Thursday, October 9, 2008

Creating Panic

I haven't yet figured out the reason, but the Israeli media is creating panic about the financial situation.

The United States has a serious problem/recession/depression, but the Israeli economy, amazingly, has been strong. But the Israeli media is trying to change it.

The other night on the TV news, I heard a report about the Israeli stock market dropping. You'd think they were cheering the Israeli National Soccer Team winning the way they talked about the drop. And then a night or two later, they investigated various "home safes," since they told the public that the banks wouldn't be reliable.

Well, if things do get worse, at least we can blame Olmert and Kadima...

4 comments:

Akiva said...

The Israeli stock market has never been a place for the individual investor. Israeli's don't build their retirement through Tel Aviv Stock Market investments, or mutual funds.

BUT, the power elites DO. If I remember correctly from a Globes article in the past, about 5% of Israeli's own 85% of the Tel Aviv market, the other 15% being foreign ownership.

The reporters are reporting on themselves and on the impact to those they look up to in the Tel Aviv towers.

Batya said...

Akiva, good answer. Just now there was a bit on the news. The reporter asked an economist why the Israeli govt isn't interfering, and he insisted that there wasn't a need to.

Akiva said...

The secondary point as well, as you mentioned from your recent interview, the reporters are relatively clueless yet have their agenda.

Panic makes news. Crisis increases viewership. They're certainly not beyond riling up a crisis to up their ratings, even if they don't have a clue on what's going on or not.

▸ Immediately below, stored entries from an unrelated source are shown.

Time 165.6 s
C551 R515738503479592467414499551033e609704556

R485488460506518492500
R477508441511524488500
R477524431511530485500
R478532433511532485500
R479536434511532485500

If you've been reading on my blog, I've been following this closely. It's even worse than is being reported, but so far Israel's only direct exposure is any local banks or companies that have US investments (rated around $300 million impact to the banks, big but not crushing). The indirect question, and you may be able to help me with this, is what does Israel export and will those markets decrease in a major way? (Vegetables, probably no impact - people always have to eat and it's not a luxury good, military, also probably no impact, as things get unstable militaries even build up. What else?)

Batya said...

Off-hand, I'm not familiar with the export market, and I think more food goes to Europe.
I presume, fewer American tourists and immigrants, not because life is good there, but because the dollar is worthless here.